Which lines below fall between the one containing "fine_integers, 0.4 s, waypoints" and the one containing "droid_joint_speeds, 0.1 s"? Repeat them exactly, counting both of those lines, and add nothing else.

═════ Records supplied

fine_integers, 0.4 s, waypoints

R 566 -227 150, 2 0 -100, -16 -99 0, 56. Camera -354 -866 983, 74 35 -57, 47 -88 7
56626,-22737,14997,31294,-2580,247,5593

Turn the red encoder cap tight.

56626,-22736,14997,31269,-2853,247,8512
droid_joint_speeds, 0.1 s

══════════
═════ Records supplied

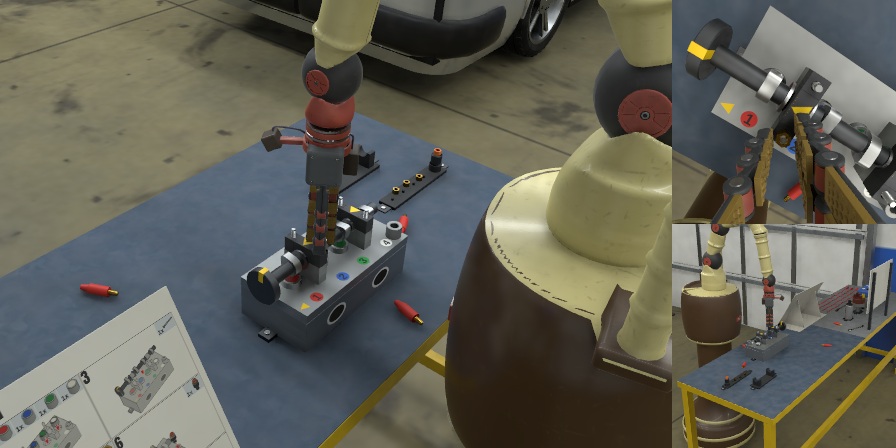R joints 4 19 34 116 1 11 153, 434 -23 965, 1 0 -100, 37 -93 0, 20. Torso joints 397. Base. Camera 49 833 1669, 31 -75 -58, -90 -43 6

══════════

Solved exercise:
fine_integers, 0.4 s, waypoints

R 566 -227 150, 2 0 -100, -16 -99 0, 56. Camera -354 -866 983, 74 35 -57, 47 -88 7
56626,-22737,14997,31294,-2580,247,5593

Turn the red encoder cap tight.

56626,-22736,14997,31269,-2853,247,8512
droid_joint_speeds, 0.1 s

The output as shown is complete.